Of course that might happen. Birmingham and Reading have been relegated without imploding and are amongst the front runners to return to the Premier League. Yet Bolton have more in common with Leicester and Charlton, both clubs who suffered when long serving or influential managers left. Leicester dipped into the third flight of football, last season and Charlton look bound to do the same this time round and like Southampton, have severe financial problems.

Relegation, if and when it happens, will be a different experience then before. The Wanderers had previously been mere interlopers in the top flight, stopping for a season or two. Now there have been eight consecutive years in the Premier League.

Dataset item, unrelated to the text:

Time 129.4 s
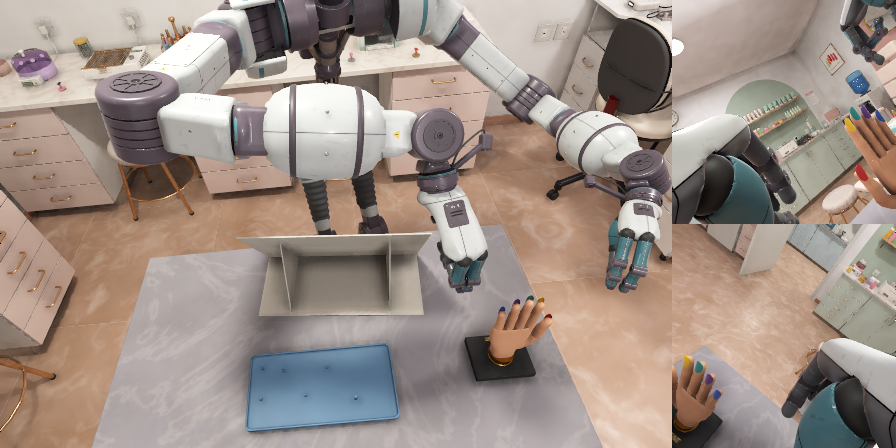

The world outside that division is a very different place than it was the last time Bolton were there.

Clearly things need to improve. The dispiriting brand of slow-motion football on show at the Reebok, can only appeal to the most ardent of fans, who care only about the result and not how it is achieved.

Watching a one-dimensional team with zero creativity whose sole attacking ploy is to boot the ball into the opposition penalty area and hope that someone on the other team makes a mistake, is deadly dull. Bolton`s passing, movement and ability to retain possession is far below that which would be expected from a Premiership side.

But those problems need to be remedied within the confines of the top division. Dropping into the Championship can only be a backward step.